The American Embassy in Yemen is closed and the American staff evacuated. Houthi officials say the evacuation was unnecessary and claim it is largely a political act seeking to undermine their legitimacy. Is closing an embassy a political act? What happens when an embassy is evacuated? What happens to private Americans in-country?
A Political Signal
The decision to close an embassy rises to the Secretary of State for approval. An embassy evacuation really is a virtual chess match that some State Department critics say is as much about political signals as it is about the safety of America’s diplomats. In cases where the United States wants to support the host government, an embassy closure cuts off most interaction and will eliminate on-the-ground reporting. An evacuation can trigger the fall of the host government based on the perceived loss of American confidence, or may encourage rebels to attack private American citizens seen as less-protected. In that one point of having an embassy at all is symbolism, closure is without a doubt a political act. Reopening the embassy brings up all those factors in reverse.
How Do You Close an Embassy?
The mechanics of closing an embassy follow an established process, with only the time line varying.
All embassies have standing evacuation procedures, called the Emergency Action Plan, that are updated regularly. A key component is the highly-classified “trip wires,” designated decision points. If the rebels advance past the river, take steps A-C. If the host government military is deserting, implement steps D-E, and so forth.

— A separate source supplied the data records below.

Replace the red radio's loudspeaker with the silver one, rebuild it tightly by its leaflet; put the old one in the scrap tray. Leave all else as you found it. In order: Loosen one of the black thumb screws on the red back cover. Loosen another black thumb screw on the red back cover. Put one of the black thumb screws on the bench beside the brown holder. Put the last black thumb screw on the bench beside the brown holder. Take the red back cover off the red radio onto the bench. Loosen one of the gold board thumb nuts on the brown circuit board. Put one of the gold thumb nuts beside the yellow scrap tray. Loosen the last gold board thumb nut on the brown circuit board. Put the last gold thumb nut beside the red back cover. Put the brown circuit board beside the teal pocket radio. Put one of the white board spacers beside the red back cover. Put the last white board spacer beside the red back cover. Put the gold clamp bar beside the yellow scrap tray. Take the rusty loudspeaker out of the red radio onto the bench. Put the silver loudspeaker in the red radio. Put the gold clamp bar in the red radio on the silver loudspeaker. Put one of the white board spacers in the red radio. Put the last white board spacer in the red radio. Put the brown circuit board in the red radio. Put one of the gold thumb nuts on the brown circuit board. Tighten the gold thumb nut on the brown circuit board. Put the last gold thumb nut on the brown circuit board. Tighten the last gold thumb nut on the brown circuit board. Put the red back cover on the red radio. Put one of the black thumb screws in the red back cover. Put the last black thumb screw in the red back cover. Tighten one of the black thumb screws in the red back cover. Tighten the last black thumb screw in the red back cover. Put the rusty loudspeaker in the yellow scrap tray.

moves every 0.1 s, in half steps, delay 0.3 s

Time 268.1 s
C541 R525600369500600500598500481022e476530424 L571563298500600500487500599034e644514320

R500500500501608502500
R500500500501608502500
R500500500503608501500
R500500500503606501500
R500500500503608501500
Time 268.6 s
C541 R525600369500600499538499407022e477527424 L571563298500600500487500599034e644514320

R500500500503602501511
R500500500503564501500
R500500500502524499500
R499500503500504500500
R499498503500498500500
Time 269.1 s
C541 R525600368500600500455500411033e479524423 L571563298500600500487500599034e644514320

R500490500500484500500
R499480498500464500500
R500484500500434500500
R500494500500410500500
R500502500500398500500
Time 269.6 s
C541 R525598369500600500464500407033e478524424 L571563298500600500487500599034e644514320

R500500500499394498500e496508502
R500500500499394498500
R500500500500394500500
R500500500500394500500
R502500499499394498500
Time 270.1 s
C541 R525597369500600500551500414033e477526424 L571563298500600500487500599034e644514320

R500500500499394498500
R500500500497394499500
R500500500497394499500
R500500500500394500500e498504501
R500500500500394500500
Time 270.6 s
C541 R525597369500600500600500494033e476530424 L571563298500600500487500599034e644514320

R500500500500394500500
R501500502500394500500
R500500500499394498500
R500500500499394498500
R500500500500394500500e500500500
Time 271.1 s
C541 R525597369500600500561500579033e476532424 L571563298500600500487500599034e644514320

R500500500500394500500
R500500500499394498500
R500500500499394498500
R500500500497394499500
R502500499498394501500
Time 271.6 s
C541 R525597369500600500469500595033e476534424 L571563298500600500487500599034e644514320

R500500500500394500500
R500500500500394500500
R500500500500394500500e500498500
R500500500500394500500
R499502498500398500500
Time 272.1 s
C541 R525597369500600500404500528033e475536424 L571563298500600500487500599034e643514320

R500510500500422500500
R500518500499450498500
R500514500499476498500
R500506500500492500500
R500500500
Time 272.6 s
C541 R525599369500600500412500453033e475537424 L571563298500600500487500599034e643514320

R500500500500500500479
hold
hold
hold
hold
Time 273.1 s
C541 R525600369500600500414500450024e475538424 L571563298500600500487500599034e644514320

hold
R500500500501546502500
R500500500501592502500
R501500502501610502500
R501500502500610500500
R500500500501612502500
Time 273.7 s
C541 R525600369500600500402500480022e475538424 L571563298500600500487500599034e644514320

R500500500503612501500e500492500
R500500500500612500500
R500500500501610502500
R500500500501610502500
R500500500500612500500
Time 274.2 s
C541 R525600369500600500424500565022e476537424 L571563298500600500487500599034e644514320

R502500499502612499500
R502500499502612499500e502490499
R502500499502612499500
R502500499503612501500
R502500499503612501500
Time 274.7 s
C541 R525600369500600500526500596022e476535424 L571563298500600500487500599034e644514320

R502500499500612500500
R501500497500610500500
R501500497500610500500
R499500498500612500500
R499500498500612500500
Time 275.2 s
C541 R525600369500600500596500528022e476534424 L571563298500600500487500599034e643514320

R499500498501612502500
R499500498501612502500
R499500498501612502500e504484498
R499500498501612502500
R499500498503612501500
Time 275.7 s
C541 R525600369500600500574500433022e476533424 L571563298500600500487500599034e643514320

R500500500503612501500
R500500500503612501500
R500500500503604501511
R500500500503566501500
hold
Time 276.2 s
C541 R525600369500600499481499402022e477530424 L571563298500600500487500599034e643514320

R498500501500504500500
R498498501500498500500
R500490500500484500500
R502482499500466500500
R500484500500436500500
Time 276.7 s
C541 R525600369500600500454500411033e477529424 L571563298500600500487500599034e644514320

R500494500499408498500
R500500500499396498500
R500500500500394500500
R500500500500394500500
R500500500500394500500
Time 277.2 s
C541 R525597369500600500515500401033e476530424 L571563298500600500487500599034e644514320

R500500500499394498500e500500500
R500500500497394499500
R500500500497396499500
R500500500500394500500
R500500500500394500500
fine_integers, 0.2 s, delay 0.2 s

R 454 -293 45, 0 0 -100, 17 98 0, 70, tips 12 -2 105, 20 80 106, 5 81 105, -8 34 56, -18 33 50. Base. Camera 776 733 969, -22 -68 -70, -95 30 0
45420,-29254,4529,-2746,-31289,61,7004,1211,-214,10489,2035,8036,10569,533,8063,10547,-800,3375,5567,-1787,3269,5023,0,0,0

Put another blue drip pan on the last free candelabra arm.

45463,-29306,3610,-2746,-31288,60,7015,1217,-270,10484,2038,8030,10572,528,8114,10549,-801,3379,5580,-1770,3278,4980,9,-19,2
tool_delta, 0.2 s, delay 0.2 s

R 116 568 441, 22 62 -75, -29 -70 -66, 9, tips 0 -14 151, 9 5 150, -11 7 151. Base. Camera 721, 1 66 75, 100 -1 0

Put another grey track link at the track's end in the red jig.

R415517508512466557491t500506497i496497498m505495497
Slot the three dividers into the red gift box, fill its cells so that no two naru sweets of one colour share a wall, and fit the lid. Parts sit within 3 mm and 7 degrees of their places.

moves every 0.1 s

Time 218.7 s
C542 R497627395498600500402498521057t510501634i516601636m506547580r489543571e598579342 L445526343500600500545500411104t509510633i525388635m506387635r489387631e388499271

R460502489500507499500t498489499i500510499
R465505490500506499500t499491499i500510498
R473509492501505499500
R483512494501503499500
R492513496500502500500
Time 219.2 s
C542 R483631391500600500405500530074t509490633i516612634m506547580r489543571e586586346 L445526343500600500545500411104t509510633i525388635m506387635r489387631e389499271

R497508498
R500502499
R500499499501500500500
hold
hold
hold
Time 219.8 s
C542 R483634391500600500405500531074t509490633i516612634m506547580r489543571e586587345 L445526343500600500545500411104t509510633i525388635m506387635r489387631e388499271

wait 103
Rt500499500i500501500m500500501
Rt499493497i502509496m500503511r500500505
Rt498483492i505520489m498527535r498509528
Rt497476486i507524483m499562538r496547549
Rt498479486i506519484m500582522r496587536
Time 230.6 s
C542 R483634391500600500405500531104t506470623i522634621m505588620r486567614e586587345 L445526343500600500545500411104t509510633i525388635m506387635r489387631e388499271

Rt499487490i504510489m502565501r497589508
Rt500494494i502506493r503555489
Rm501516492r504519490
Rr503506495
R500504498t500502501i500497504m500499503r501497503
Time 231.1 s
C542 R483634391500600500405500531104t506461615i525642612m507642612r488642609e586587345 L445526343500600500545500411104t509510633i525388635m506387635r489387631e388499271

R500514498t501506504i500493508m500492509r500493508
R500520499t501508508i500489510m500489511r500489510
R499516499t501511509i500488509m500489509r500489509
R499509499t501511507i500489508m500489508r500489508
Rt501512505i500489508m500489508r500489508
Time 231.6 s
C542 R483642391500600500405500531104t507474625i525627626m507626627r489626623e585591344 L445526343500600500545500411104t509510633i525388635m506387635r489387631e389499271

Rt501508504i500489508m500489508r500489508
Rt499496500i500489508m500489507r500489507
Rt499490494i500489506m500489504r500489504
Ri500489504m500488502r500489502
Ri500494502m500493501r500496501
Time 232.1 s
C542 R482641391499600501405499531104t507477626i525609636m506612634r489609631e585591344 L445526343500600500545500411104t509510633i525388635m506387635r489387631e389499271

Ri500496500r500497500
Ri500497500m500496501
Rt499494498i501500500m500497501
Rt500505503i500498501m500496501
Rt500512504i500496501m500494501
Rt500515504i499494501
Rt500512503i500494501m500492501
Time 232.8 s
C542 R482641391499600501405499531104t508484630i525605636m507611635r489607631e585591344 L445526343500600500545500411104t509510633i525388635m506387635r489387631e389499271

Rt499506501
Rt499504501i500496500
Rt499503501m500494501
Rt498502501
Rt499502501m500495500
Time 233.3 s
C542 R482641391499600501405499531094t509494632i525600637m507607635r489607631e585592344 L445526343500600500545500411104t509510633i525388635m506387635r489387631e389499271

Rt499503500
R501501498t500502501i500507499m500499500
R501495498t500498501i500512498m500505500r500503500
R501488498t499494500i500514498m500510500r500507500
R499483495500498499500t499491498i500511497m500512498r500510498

Early actions include moving embassy dependents out of the country via commercial flights. Incoming staff can be held in Washington and existing tours cut short. Non-essential official personnel (for example, the trade attache, who won’t be doing much business in the midst of coup) are flown out. Some sort of public advisory must be issued by the State Department to private American citizens under the “No Double Standard” rule. This grew out of the 1988 Lockerbie bombing of a Pan Am flight, where inside threat info was made available to embassy families but kept from the general public.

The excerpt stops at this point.